As the FCA's core program, Grants to Artists intends to provide recipients with the financial means to engage in whatever artistic endeavors they wish to pursue, to research and develop ideas, embark on projects, and complete projects already underway. Recipients are chosen annually through a confidential nomination and selection process. Once a year, the FCA invites dozens of artists and arts professionals to serve as nominators. Nominators propose one exceptional individual, artist collective or performing group whom they believe deserves and would benefit from a $25,000 award. Nominators are selected by field, but are free to propose artists working in or among any of the five areas supported. They are asked to remain anonymous. A selection panel chooses grantees on the basis of the merit and imaginativeness of their work and the impact such recognition and support might have at this point in their careers. Although most artists who receive support live and work in the United States, Grants to Artists may be awarded internationally. The number of selections made in any of the five fields is determined by the strength of the candidates as well as the FCA’s resources that year. Grants to Artists is an uncommon and significant program that supports the creative process and assists in the realization of many artistic projects throughout the country and abroad[4]

Emergency grants[edit]

Emergency Grants are awarded on an ongoing basis to emerging artists and collectives throughout the country who are in need of timely, urgent support. The only program of its kind, Emergency Grants provides quick, grassroots support to artists who have unexpected expenses when projects are close to completion or sudden opportunities to present work to the public. Emergency Grants are limited in number and modest in amount, typically ranging from $500 to $2,000. Requests are reviewed monthly by a volunteer panel of established artists[5]

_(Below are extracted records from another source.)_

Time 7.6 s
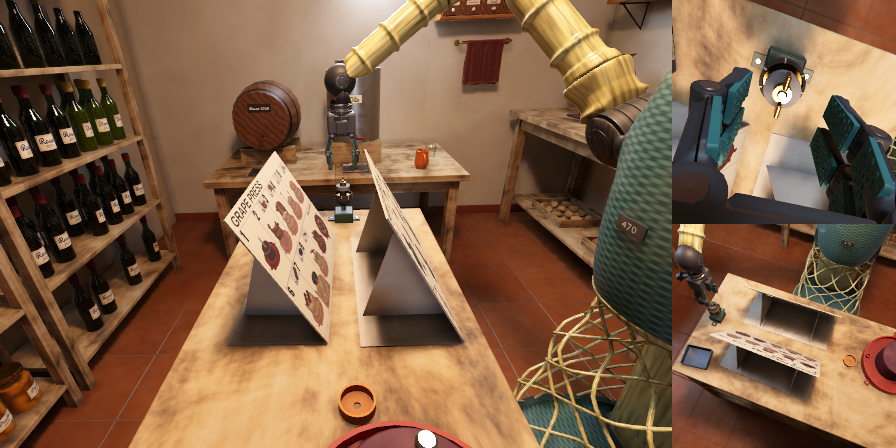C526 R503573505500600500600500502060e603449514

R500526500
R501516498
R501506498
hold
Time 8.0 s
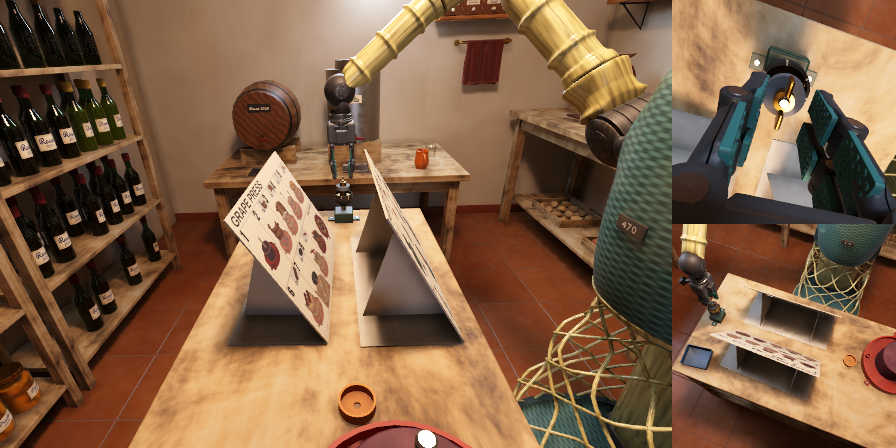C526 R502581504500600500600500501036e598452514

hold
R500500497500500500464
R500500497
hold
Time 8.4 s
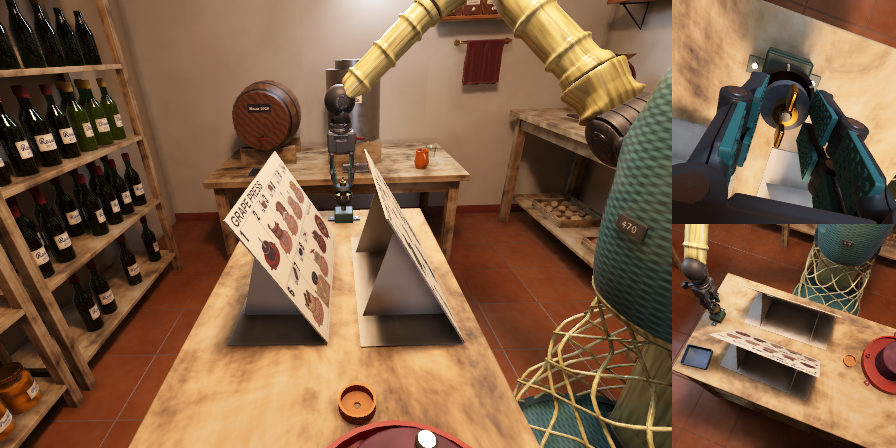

Grants to organizations[edit]

Grants to Organizations are awarded to organizations that support or present professional artists making work of a contemporary or experimental nature. Grants of not more than $5,000 are awarded annually and are made for specific projects or general operating support. Grants to Organizations is supported by a major grant from The Andrew W. Mellon Foundation. This program is also supported by the Lily Auchincloss Foundation, The Louisa Stude Sarofim Charitable Trust and, in part, by public funds from the New York City Department of Cultural Affairs, in partnership with the City Council[6]

John Cage award[edit]

The biennial John Cage Award honors the late composer and FCA co-founder with a $50,000 grant to an individual who has made outstanding achievements in contemporary performing arts. The recipient is selected by the FCA's Board of Directors from invited nominations. Past recipients include: Paul Kaiser, Charles Atlas, David Behrman, Robert Ashley, Gordon Mumma, Earle Brown, Christian Wolff, Takehisa Kosugi, David Tudor, William Anastasi, Pauline Oliveros, and Phil Niblock.[7]

Robert Rauschenberg award[edit]

This endowed award of $25,000 is made annually through Grants to Artists to a visual or performing artist. It was established in 2013 with a gift from the Robert Rauschenberg Foundation. Rauschenberg was one of the FCA’s original contributing artists and was generous to FCA throughout his life. Recent recipients include Trisha Brown and Elodie Lauten.[8]